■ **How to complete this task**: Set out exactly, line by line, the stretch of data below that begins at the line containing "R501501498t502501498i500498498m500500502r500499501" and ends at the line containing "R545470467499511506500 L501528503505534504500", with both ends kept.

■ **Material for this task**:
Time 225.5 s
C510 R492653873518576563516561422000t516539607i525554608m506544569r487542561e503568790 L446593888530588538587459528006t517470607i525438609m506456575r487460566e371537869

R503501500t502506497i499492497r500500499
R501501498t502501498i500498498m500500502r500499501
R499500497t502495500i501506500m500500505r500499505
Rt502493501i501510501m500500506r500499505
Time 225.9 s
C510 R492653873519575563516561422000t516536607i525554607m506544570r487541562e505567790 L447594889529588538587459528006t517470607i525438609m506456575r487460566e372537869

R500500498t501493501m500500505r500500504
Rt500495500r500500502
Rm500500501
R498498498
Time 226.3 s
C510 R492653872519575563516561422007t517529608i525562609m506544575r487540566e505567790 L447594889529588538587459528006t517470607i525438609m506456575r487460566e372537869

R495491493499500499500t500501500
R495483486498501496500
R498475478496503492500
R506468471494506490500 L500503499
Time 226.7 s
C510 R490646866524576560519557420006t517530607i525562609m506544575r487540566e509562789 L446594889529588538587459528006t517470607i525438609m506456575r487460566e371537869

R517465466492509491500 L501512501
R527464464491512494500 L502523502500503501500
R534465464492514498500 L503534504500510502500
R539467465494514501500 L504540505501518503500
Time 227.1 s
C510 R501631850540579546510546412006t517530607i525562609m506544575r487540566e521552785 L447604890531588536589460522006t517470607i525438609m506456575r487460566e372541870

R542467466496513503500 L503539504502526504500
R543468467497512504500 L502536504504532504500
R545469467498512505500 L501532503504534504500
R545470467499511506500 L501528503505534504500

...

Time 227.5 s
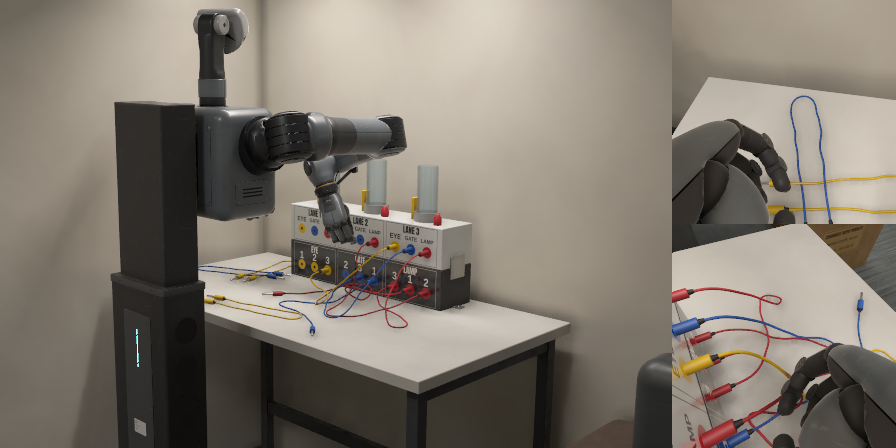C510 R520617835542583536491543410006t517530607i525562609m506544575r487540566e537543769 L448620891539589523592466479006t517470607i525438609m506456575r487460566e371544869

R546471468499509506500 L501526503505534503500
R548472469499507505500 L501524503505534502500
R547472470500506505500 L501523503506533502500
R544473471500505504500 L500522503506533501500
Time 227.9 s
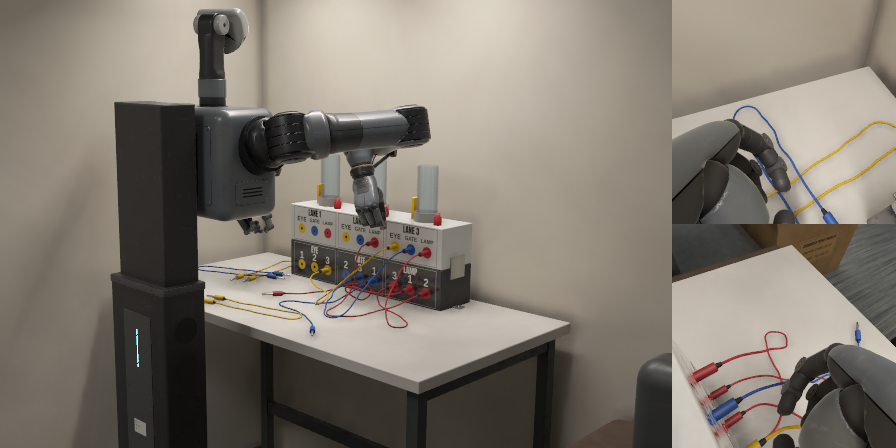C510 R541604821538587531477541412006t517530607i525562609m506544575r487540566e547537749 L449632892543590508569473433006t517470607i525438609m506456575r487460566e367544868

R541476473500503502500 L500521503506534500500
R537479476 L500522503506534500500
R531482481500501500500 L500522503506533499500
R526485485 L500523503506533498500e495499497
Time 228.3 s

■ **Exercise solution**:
R501501498t502501498i500498498m500500502r500499501
R499500497t502495500i501506500m500500505r500499505
Rt502493501i501510501m500500506r500499505
Time 225.9 s
C510 R492653873519575563516561422000t516536607i525554607m506544570r487541562e505567790 L447594889529588538587459528006t517470607i525438609m506456575r487460566e372537869

R500500498t501493501m500500505r500500504
Rt500495500r500500502
Rm500500501
R498498498
Time 226.3 s
C510 R492653872519575563516561422007t517529608i525562609m506544575r487540566e505567790 L447594889529588538587459528006t517470607i525438609m506456575r487460566e372537869

R495491493499500499500t500501500
R495483486498501496500
R498475478496503492500
R506468471494506490500 L500503499
Time 226.7 s
C510 R490646866524576560519557420006t517530607i525562609m506544575r487540566e509562789 L446594889529588538587459528006t517470607i525438609m506456575r487460566e371537869

R517465466492509491500 L501512501
R527464464491512494500 L502523502500503501500
R534465464492514498500 L503534504500510502500
R539467465494514501500 L504540505501518503500
Time 227.1 s
C510 R501631850540579546510546412006t517530607i525562609m506544575r487540566e521552785 L447604890531588536589460522006t517470607i525438609m506456575r487460566e372541870

R542467466496513503500 L503539504502526504500
R543468467497512504500 L502536504504532504500
R545469467498512505500 L501532503504534504500
R545470467499511506500 L501528503505534504500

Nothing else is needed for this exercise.